Lukashenko asserts that Prigozhin is located in Russia and not Belarus.

Lukashenko asserts that Prigozhin is located in Russia and not Belarus.

Lukashenko asserts that Prigozhin is located in Russia and not Belarus. The leader of Belarus stated on Thursday that mercenary leader Yevgeny V. Prigozhin is in Russia, adding to the concerns surrounding Mr. Prigozhin’s whereabouts nearly two weeks after he called off his stunning armed rebellion against Moscow’s military leadership.

In a rare interview with reporters at Independence Palace, President Aleksandr G. Lukashenko of Belarus stated that Mr. Prigozhin was in the Russian city of St. Petersburg as of Thursday morning, contradicting statements he made days after the mutiny in which he stated that the leader of the Wagner paramilitary forces had arrived in Belarus. Since the rebellion nearly two weeks ago, Mr. Prigozhin has not been seen in public, and none of Mr. Lukashenko’s claims could be verified.

Read more: The Kremlin warns of sabotage at a Russian-controlled nuclear facility in Ukraine.

Mr. Prigozhin was “not on the territory of Belarus,” Mr. Lukashenko stated, adding that Wagner forces remained in their “permanent camps,” believed to be in the Luhansk region of eastern Ukraine.

The remarks did little to elucidate the aftermath of the most dramatic challenge to President Vladimir V. Putin’s authority during his 23 years in office. The Kremlin refused to comment on Mr. Lukashenko’s allegations, telling reporters on Thursday that it did not know where Mr. Prigozhin was.

We do not observe his activities. Kremlin spokesperson Dmitri S. Peskov stated, “We neither have the capability nor the will to do so.”

Mr. Lukashenko also indicated that at least a portion of Wagner’s combat force, which was instrumental in Russia’s spring capture of the Ukrainian city of Bakhmut, might remain intact. He referred to the group as Russia’s “most powerful unit,” but stated that “the primary question of where Wagner will be deployed and what it will do is not up to me; it is up to the Russian leadership.”

At the end of last month, the Belarusian autocrat intervened in Mr. Prigozhin’s armed uprising and made a deal with the Wagner leader in which he agreed to withdraw his forces in exchange for amnesty for his fighters and safe passage to Belarus for himself.

Mr. Lukashenko stated that he spoke with Mr. Prigozhin on Wednesday, and Wagner would continue to “fulfill its duties to Russia for as long as it can.” He stated that Mr. Prigozhin was free, but he did not know what would happen in the future.

He stated that he did not anticipate that Mr. Putin would pursue immediate retribution for the failed mutiny. “If you believe Putin to be so malicious and vindictive that he will ‘kill’ Prigozhin tomorrow, you’re mistaken,” he said.

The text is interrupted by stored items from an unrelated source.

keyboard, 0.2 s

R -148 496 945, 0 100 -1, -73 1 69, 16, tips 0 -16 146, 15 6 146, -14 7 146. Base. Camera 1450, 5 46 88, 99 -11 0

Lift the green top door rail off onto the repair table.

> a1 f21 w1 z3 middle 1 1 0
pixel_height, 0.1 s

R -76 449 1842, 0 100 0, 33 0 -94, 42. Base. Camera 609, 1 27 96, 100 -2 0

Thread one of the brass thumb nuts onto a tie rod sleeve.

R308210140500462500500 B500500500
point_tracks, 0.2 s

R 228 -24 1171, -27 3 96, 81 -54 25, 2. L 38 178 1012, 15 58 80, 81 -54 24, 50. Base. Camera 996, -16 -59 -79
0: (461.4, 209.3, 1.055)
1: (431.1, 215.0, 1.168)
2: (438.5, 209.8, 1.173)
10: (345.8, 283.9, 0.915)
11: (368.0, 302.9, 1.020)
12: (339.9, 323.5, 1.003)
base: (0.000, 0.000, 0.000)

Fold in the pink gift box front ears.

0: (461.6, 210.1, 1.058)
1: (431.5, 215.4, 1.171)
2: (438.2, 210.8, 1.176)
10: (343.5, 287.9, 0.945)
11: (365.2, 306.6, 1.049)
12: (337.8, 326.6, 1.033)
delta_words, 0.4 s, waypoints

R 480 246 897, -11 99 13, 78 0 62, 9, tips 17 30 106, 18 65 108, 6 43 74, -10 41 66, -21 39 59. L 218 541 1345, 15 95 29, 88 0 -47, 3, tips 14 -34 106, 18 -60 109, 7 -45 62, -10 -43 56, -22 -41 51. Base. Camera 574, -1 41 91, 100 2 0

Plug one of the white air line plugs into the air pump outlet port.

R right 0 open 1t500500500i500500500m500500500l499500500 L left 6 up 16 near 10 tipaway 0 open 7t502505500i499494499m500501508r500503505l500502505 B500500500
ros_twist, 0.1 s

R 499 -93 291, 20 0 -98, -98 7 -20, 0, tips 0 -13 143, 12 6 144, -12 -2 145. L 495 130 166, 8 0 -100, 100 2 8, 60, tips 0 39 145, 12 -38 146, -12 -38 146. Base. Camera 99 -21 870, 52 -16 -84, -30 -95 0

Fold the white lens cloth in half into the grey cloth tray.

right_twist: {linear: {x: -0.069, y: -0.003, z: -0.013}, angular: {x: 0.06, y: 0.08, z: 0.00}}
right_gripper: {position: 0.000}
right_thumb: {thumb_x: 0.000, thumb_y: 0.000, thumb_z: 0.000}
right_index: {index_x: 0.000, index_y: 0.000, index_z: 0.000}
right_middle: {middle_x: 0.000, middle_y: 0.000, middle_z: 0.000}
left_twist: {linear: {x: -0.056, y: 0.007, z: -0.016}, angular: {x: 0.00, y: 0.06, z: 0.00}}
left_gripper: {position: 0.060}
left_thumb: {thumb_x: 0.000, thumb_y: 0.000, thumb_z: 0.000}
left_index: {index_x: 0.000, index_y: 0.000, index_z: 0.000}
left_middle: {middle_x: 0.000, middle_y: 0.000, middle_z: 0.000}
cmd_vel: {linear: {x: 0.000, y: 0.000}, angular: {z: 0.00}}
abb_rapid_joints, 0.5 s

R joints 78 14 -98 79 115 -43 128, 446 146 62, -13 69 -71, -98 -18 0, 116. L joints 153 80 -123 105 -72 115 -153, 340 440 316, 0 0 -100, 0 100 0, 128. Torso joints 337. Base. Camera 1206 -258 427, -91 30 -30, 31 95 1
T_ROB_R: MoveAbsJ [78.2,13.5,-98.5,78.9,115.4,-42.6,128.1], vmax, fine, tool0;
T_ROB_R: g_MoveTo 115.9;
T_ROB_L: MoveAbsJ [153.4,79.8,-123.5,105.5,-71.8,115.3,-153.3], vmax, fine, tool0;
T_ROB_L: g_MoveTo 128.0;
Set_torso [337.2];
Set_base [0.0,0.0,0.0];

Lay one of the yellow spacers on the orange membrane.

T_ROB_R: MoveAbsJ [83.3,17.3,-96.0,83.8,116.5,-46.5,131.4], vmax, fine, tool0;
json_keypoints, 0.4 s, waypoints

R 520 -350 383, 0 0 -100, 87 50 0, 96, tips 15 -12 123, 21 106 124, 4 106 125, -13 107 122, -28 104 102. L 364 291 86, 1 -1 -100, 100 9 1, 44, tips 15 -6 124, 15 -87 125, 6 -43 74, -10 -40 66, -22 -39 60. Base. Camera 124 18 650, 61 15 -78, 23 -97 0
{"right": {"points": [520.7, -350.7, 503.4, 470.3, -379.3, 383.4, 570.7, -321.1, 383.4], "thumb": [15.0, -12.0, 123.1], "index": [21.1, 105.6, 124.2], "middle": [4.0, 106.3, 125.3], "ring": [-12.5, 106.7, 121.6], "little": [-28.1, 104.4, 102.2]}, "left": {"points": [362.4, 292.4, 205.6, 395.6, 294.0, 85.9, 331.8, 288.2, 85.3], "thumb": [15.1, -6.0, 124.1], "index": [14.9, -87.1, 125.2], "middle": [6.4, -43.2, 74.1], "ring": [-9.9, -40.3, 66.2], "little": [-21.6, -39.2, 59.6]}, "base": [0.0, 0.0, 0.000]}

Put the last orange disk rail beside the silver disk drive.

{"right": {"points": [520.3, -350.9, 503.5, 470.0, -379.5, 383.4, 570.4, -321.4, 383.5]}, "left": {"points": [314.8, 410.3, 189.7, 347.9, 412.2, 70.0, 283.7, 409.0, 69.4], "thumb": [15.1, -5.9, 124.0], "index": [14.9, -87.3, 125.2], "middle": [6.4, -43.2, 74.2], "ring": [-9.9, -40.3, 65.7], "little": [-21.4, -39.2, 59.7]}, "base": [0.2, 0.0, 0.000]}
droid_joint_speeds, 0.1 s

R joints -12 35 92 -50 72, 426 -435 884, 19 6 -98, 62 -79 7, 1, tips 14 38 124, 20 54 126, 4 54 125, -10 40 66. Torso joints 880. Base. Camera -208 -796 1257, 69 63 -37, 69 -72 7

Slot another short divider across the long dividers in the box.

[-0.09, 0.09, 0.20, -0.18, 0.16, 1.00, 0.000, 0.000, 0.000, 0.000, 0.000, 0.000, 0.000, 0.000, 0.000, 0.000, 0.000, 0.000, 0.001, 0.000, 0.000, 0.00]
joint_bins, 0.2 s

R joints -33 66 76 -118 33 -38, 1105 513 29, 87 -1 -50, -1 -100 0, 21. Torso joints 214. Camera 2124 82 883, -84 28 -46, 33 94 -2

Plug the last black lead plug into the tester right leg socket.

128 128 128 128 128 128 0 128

Mr. Lukashenko previously stated that he had promised Wagner fighters an “abandoned” military base, and satellite images verified by The New York Times last week revealed the construction of new temporary structures at an abandoned base approximately 80 miles from Minsk, Belarus. However, Mr. Lukashenko appeared less certain on Thursday regarding the potential presence of Wagner troops in Belarus.

“We will decide in the future whether they will visit and, if so, in what numbers,” he said.

Mr. Lukashenko stated that any Wagner units in Belarus could be called upon to defend the country and that the group’s willingness to fight for Belarus in the event of a conflict was the primary condition for granting it permission to relocate to Belarus.

“If we must activate this unit for national defense, then it will be activated immediately,” he said. “And their experience will be in high demand.”

After the uprising in Russia at the end of last month, Mr. Lukashenko positioned himself as a power mediator who helped avert a crisis, despite his growing isolation from the rest of the world. Mr. Lukashenko appears to be attempting to improve his reputation as a key participant in resolving one of the gravest crises of Mr. Putin’s tenure as Russian president.

By granting an interview to a small group of reporters at his presidential palace on Thursday, Mr. Lukashenko may be attempting to establish a degree of independence from his benefactors in Moscow while gaining support from an electorate more interested in peace than joining Mr. Putin’s war in Ukraine.